After his success with ID Davis was invited to Los Angeles but was unimpressed. "It was well before they were making committed, difficult dramas like the HBO stuff they make now. I might be wooed over there again as an actor, but I am a happily married man and the thought of being away from my family for almost six months of the year is almost unbearable." (Davis's wife is actress Eve Matheson, recently seen in the BBC2 satire The Thick of It.)

Now a new script by Shameless writer Tracy Brabin may tempt Davis back behind the camera in this country. "I have found something I would like to make called Yarko and set in Great Yarmouth," he says. "It's about a boy who gets a girl pregnant and wants to be a dad, although she isn't interested."

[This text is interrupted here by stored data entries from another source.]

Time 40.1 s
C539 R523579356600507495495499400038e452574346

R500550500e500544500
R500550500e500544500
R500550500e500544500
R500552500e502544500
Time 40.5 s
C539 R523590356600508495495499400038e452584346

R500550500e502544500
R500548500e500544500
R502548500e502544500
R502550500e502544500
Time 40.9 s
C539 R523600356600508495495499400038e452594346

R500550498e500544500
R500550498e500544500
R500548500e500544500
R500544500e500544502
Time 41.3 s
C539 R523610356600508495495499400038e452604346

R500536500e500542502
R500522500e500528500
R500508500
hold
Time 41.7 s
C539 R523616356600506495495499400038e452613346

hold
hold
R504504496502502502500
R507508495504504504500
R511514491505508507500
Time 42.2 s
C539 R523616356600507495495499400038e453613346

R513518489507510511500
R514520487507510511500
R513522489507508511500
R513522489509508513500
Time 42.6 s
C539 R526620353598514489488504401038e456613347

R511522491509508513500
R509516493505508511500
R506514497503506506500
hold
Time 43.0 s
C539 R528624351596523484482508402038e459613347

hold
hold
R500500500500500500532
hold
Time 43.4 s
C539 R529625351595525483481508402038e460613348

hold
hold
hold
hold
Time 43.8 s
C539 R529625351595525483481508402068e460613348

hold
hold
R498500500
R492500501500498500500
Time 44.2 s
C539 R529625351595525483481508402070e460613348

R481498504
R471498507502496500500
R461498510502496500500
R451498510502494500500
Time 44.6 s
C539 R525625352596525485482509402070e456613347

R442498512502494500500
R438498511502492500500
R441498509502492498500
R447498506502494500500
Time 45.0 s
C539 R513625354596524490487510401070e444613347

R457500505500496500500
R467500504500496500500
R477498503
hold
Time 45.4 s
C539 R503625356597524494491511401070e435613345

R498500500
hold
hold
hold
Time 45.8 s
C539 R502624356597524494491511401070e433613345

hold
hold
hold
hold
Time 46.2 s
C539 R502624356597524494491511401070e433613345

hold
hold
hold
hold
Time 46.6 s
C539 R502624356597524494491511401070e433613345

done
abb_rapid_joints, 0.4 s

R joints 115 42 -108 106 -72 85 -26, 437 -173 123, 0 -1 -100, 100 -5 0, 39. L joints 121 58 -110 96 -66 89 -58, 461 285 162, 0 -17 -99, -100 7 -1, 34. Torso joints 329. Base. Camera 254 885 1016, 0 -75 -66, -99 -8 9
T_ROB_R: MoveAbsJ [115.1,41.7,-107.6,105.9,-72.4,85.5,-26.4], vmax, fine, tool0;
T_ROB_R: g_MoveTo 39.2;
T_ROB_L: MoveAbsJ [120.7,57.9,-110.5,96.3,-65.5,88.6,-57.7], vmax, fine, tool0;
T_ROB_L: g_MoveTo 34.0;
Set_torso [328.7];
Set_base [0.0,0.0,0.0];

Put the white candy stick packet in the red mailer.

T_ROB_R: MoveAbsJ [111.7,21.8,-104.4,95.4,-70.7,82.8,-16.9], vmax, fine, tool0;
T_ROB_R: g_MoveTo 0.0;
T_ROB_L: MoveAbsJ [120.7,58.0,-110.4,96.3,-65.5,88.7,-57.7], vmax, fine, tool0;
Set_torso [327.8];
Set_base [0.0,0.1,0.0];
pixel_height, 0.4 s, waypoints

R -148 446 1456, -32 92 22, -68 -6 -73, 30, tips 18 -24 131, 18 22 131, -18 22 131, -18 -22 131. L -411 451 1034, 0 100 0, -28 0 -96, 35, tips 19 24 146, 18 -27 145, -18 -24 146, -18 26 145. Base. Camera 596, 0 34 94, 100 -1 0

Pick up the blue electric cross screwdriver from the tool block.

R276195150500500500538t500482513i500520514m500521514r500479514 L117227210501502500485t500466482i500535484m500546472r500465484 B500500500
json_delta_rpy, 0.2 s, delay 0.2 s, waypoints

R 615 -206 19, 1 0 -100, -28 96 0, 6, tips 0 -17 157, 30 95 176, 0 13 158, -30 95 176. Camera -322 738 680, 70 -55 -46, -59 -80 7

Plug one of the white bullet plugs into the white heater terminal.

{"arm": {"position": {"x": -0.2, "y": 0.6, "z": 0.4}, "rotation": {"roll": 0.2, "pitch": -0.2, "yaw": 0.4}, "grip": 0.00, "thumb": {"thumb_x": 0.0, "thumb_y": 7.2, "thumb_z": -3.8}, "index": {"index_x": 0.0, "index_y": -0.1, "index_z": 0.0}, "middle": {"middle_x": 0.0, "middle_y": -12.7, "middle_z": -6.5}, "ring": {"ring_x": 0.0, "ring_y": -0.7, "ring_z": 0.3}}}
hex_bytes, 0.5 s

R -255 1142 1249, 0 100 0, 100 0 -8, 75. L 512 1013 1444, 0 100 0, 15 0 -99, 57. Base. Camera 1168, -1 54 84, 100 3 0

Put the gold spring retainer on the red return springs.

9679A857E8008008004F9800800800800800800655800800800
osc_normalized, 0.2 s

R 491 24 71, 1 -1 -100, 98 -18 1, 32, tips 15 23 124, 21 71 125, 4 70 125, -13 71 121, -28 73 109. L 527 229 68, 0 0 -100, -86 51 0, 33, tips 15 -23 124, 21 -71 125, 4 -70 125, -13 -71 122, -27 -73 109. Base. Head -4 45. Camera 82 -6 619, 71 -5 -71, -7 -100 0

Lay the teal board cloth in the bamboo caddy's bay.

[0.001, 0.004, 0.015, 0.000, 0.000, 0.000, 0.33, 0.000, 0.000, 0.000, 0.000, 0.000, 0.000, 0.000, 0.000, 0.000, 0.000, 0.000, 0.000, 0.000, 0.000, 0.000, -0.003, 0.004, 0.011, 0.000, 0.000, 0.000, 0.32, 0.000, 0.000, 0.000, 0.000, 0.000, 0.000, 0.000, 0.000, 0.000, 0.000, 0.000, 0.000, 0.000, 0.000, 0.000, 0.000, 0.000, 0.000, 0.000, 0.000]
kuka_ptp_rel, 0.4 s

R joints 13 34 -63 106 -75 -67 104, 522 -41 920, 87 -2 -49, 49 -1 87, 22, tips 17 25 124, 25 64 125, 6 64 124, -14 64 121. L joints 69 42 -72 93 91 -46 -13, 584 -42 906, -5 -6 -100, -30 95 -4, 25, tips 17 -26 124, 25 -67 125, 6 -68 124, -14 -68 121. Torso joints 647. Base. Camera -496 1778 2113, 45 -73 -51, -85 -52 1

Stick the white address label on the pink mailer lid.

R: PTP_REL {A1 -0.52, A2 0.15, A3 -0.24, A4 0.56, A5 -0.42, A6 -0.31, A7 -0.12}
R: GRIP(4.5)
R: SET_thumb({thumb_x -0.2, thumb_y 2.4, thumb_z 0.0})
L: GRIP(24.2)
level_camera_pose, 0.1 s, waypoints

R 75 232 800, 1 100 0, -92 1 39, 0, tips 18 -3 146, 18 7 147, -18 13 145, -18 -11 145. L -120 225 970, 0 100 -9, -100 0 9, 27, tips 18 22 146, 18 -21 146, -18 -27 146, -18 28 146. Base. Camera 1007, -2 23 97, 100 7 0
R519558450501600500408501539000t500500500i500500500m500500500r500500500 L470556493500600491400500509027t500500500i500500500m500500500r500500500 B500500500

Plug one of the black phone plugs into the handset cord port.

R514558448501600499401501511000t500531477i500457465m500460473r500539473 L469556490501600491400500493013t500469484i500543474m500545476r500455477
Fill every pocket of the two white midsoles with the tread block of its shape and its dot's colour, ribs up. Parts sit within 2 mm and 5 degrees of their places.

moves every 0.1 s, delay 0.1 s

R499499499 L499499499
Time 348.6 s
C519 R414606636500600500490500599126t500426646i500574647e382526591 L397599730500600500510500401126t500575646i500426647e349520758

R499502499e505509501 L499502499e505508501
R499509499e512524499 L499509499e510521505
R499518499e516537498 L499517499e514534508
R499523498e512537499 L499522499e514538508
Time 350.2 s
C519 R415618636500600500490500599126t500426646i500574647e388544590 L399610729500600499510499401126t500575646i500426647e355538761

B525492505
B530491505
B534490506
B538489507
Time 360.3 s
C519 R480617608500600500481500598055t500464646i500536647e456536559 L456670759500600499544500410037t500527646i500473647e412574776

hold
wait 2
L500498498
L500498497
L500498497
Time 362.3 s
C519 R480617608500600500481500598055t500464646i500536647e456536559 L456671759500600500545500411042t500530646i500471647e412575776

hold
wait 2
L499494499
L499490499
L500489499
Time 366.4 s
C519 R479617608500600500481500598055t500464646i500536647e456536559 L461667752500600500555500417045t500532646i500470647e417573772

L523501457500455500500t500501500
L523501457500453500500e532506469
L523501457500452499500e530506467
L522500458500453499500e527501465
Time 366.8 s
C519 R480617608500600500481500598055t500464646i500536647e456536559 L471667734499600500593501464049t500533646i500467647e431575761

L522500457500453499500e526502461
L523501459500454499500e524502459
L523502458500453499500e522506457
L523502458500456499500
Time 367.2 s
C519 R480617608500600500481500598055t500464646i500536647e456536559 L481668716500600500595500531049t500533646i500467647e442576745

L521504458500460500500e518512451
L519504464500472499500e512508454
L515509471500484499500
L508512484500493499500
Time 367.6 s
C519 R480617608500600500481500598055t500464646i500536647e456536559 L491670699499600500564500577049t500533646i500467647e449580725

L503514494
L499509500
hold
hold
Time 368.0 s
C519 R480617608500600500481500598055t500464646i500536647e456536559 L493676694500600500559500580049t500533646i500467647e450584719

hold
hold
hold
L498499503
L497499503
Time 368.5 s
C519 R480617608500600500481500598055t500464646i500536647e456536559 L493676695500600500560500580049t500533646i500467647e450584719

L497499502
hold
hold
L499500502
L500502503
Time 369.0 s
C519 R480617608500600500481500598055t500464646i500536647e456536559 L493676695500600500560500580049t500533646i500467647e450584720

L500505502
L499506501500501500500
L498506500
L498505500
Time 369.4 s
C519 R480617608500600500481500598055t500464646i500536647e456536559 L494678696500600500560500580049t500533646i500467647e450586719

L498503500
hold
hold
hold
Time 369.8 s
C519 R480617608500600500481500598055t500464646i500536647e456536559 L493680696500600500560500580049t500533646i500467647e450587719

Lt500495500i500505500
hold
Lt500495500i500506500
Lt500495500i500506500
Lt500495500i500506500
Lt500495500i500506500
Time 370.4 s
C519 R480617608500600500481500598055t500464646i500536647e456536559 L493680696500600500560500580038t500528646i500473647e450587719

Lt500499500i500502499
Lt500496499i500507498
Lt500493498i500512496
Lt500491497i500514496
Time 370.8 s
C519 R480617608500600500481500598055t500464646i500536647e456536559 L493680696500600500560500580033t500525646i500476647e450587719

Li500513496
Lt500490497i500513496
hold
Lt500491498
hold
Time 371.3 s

Davis grew up in the East End of London, where his dad was a factory worker. "It was a working-class family and my parents were great because they were completely baffled by this kid who wanted to do this thing, yet they just let me go and act." After the National Youth Theatre, Davis joined Joan Littlewood's company. "When Joan took me on it was actually an advantage not to be trained. She was such an anarchic talent, so idiosyncratic, and she taught me a wonderful pragmatism."

But it was working with Leigh that showed Davis how to break free from playing East End types. Since then, whether playing Dickens or modern coppers, Davis has created a parade of carefully drawn characters. "They are all out there," he says. "Stand at any bus stop. We are all grotesque and fantastic."